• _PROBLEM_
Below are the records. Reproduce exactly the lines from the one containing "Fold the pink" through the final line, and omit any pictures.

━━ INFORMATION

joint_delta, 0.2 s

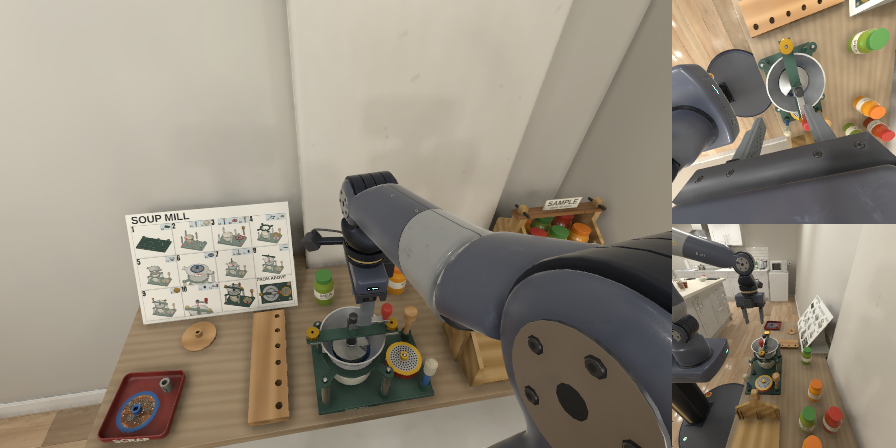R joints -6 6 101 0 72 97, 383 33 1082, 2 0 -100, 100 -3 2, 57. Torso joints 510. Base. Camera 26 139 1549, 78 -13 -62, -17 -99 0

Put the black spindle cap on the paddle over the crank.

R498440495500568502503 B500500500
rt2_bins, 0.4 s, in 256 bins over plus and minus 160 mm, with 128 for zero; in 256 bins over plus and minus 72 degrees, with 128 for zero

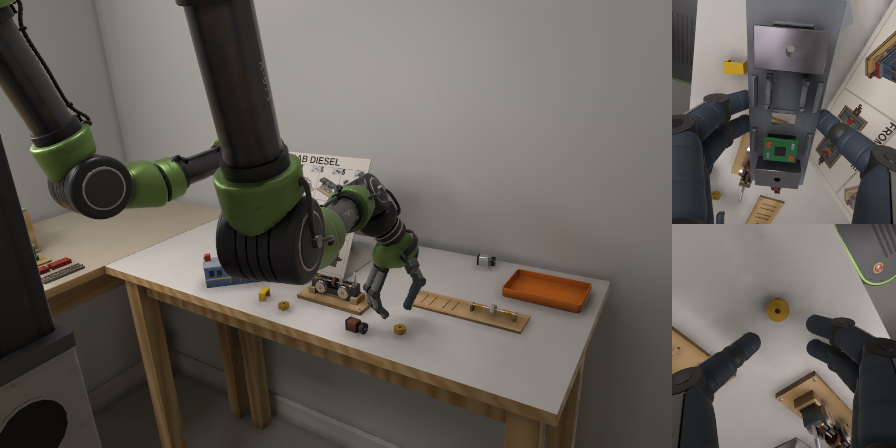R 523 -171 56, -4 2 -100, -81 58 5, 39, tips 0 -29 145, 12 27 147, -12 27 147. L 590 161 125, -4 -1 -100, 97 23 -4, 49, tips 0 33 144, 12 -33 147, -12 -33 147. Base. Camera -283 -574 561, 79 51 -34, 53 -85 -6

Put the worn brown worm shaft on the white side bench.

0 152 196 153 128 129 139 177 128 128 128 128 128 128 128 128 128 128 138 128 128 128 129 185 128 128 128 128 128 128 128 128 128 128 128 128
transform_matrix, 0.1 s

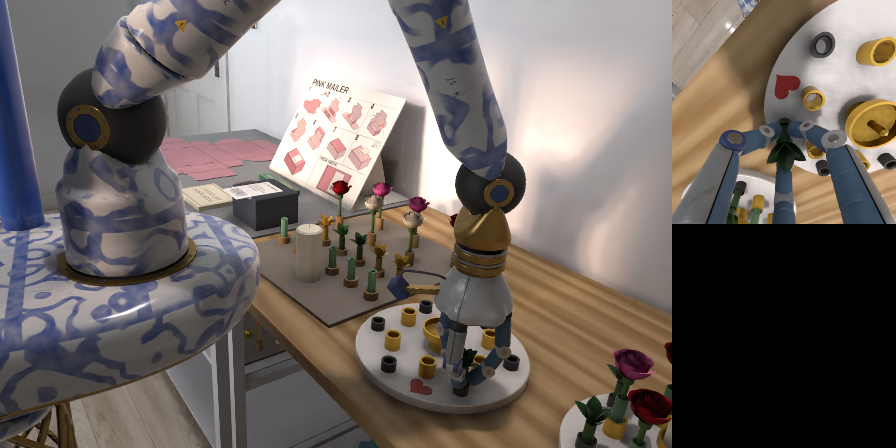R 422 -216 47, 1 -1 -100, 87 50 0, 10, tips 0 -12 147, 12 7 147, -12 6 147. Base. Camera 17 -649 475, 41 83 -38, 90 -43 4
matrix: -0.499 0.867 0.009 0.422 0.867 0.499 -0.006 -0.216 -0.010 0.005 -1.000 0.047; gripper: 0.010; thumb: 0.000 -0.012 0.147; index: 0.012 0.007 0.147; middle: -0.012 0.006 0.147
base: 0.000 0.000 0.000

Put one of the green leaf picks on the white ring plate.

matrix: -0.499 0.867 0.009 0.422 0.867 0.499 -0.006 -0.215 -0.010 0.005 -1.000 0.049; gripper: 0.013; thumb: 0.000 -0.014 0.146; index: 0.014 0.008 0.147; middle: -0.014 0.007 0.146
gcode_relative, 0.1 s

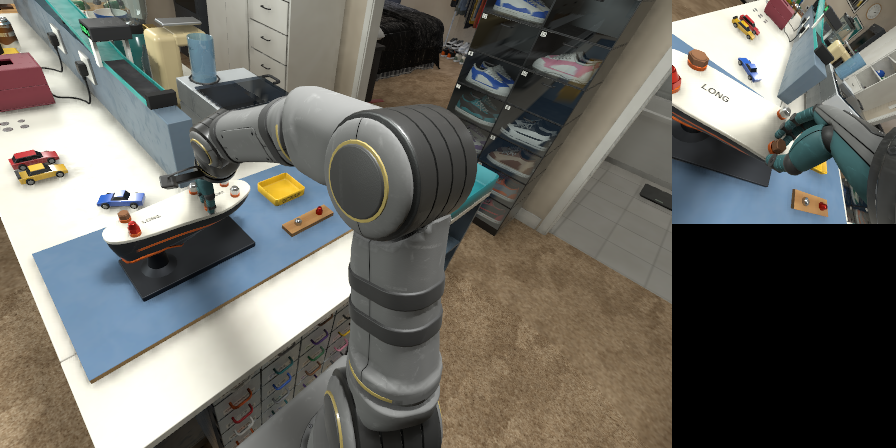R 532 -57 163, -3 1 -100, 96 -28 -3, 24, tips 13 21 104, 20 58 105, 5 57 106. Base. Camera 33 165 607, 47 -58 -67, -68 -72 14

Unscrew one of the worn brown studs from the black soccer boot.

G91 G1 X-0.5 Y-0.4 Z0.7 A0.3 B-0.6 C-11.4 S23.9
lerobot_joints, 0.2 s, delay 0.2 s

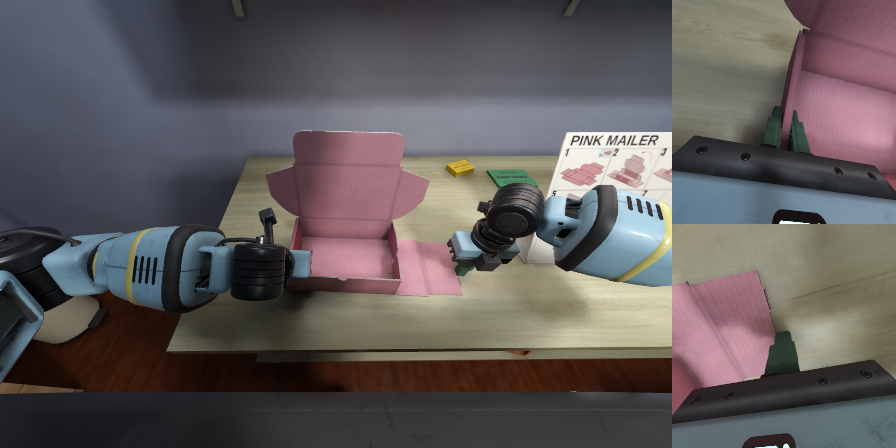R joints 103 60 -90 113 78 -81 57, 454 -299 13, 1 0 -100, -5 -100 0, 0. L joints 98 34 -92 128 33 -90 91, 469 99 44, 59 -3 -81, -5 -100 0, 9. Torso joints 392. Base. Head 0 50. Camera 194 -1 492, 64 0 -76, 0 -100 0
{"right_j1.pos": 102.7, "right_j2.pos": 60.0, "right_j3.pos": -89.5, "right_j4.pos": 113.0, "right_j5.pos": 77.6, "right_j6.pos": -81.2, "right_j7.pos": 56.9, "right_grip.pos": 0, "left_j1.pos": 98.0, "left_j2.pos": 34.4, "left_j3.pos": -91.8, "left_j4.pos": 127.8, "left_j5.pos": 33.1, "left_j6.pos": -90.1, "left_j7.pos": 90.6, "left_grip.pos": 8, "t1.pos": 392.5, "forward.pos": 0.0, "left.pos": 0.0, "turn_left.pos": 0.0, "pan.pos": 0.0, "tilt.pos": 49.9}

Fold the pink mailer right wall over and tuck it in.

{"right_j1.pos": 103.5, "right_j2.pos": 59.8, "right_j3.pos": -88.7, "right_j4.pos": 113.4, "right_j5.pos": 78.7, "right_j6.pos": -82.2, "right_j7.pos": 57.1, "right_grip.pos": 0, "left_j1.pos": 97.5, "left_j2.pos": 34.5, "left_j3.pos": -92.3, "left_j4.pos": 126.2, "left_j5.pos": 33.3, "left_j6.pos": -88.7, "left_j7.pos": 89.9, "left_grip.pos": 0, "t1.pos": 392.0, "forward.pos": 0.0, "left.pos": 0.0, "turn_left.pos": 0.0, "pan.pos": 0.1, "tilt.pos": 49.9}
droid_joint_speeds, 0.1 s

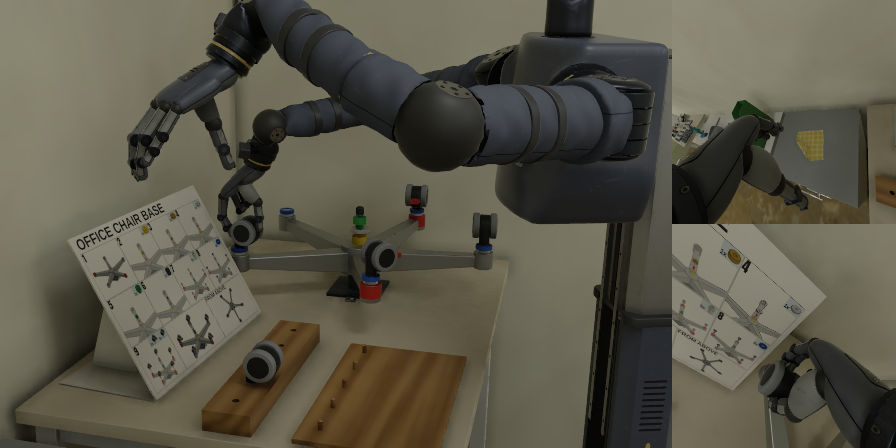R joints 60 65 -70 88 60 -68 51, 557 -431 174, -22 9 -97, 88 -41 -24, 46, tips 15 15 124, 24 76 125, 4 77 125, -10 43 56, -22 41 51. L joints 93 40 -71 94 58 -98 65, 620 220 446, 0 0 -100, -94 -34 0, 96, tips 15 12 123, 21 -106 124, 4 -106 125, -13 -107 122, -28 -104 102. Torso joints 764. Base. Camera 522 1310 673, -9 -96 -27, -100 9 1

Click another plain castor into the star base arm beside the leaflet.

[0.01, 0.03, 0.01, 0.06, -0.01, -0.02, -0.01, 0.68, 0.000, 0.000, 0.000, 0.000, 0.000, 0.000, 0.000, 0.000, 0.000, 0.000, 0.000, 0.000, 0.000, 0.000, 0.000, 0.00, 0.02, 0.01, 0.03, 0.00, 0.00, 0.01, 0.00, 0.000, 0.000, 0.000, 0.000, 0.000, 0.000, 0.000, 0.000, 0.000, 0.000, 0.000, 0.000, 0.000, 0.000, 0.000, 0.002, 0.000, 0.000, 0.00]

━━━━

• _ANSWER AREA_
Fold the pink mailer right wall over and tuck it in.

{"right_j1.pos": 103.5, "right_j2.pos": 59.8, "right_j3.pos": -88.7, "right_j4.pos": 113.4, "right_j5.pos": 78.7, "right_j6.pos": -82.2, "right_j7.pos": 57.1, "right_grip.pos": 0, "left_j1.pos": 97.5, "left_j2.pos": 34.5, "left_j3.pos": -92.3, "left_j4.pos": 126.2, "left_j5.pos": 33.3, "left_j6.pos": -88.7, "left_j7.pos": 89.9, "left_grip.pos": 0, "t1.pos": 392.0, "forward.pos": 0.0, "left.pos": 0.0, "turn_left.pos": 0.0, "pan.pos": 0.1, "tilt.pos": 49.9}
droid_joint_speeds, 0.1 s

R joints 60 65 -70 88 60 -68 51, 557 -431 174, -22 9 -97, 88 -41 -24, 46, tips 15 15 124, 24 76 125, 4 77 125, -10 43 56, -22 41 51. L joints 93 40 -71 94 58 -98 65, 620 220 446, 0 0 -100, -94 -34 0, 96, tips 15 12 123, 21 -106 124, 4 -106 125, -13 -107 122, -28 -104 102. Torso joints 764. Base. Camera 522 1310 673, -9 -96 -27, -100 9 1

Click another plain castor into the star base arm beside the leaflet.

[0.01, 0.03, 0.01, 0.06, -0.01, -0.02, -0.01, 0.68, 0.000, 0.000, 0.000, 0.000, 0.000, 0.000, 0.000, 0.000, 0.000, 0.000, 0.000, 0.000, 0.000, 0.000, 0.000, 0.00, 0.02, 0.01, 0.03, 0.00, 0.00, 0.01, 0.00, 0.000, 0.000, 0.000, 0.000, 0.000, 0.000, 0.000, 0.000, 0.000, 0.000, 0.000, 0.000, 0.000, 0.000, 0.000, 0.002, 0.000, 0.000, 0.00]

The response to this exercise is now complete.